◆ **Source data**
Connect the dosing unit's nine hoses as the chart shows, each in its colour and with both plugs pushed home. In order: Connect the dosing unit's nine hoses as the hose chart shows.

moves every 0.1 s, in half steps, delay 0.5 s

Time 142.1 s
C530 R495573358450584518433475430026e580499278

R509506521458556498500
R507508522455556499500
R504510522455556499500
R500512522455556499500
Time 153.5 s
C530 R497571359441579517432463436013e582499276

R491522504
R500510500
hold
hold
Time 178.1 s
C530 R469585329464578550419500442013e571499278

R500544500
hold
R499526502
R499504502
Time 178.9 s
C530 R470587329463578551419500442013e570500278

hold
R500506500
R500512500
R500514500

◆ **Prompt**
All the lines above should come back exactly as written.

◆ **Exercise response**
Connect the dosing unit's nine hoses as the chart shows, each in its colour and with both plugs pushed home. In order: Connect the dosing unit's nine hoses as the hose chart shows.

moves every 0.1 s, in half steps, delay 0.5 s

Time 142.1 s
C530 R495573358450584518433475430026e580499278

R509506521458556498500
R507508522455556499500
R504510522455556499500
R500512522455556499500
Time 153.5 s
C530 R497571359441579517432463436013e582499276

R491522504
R500510500
hold
hold
Time 178.1 s
C530 R469585329464578550419500442013e571499278

R500544500
hold
R499526502
R499504502
Time 178.9 s
C530 R470587329463578551419500442013e570500278

hold
R500506500
R500512500
R500514500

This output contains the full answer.